その目的は、景気回復による人手不足の解消と、中・長期的な人材の確保にある。
少子化による若年世代の減少という構造的問題に加え、専業主婦家庭の減少で主婦パートの獲得も難しくなる。ファストリの柳井正会長兼社長も「少子高齢化により人材が枯渇していく。時給1000円で人が集まる時代は終わりを告げた」と記者会見で語っている。正社員化は背に腹を変えられない事情がある。

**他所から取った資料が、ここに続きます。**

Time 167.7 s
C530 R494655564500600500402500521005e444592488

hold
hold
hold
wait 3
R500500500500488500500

しかし、正社員にするとボーナスも支給しなければいけないし、人件費の大幅アップは避けられない。仮に時給1000円のバイトを法定労働時間(月間160時間)で雇えば年間200万円以下の支払いですむが、正社員は定期昇給とボーナス加算で年齢とともになだらかに給与が上昇し、55歳前後に年収は800万円に達する(全国消費実態調査、勤労者世帯)。そうなれば人件費が経営を圧迫することになりかねない。
そこで正社員化を打ち出した企業の多くが導入したのが、転居を伴う転勤がない勤務地限定の「地域限定正社員」という雇用形態だ。転勤がなくなるので仕事と子育ての両立を実現し、ワークライフバランスの観点から世間の評価も好意的だ。

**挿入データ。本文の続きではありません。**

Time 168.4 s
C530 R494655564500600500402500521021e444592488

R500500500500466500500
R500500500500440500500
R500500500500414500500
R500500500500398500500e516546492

が、果たして手放しで喜べる仕組みなのだろうか。問題は給与がどうなるかである。
たとえばファストリは、「地域限定正社員」を新たに「R(リージョナル)社員」と位置づけ、国内転勤型の「N(ナショナル)社員」とは別の賃金体系を設ける。R社員は月給制となり、賞与も支給される。年収ベースでは従来に比べて総じて10%以上あがるが、転勤のあるN社員よりは低くなる。
柳井会長兼社長は「いずれは販売員でも300~400万円の年収を提供し、長期間働けるようにする」と記者会見で述べている。年収300~400万円は非正社員よりも高いが、N社員に登用されなければ生涯にわたってこの年収が固定化される恐れもある。

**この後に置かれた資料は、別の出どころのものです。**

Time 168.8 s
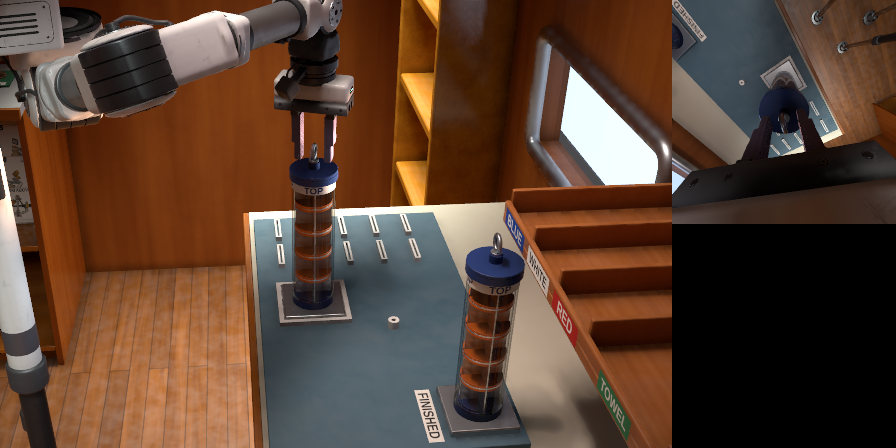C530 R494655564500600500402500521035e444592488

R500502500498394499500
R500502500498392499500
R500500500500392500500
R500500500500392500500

■日本郵政では正社員になっても55歳で最高450万円
そのことを端的に示すのが、日本郵政グループの「地域限定正社員」(新一般職)制度だ。
今年4月までに4700人が新一般職に転換している。また、2015年度からは正社員の雇用区分を「地域基幹職」と「新一般職」に分けて新卒採用を実施する。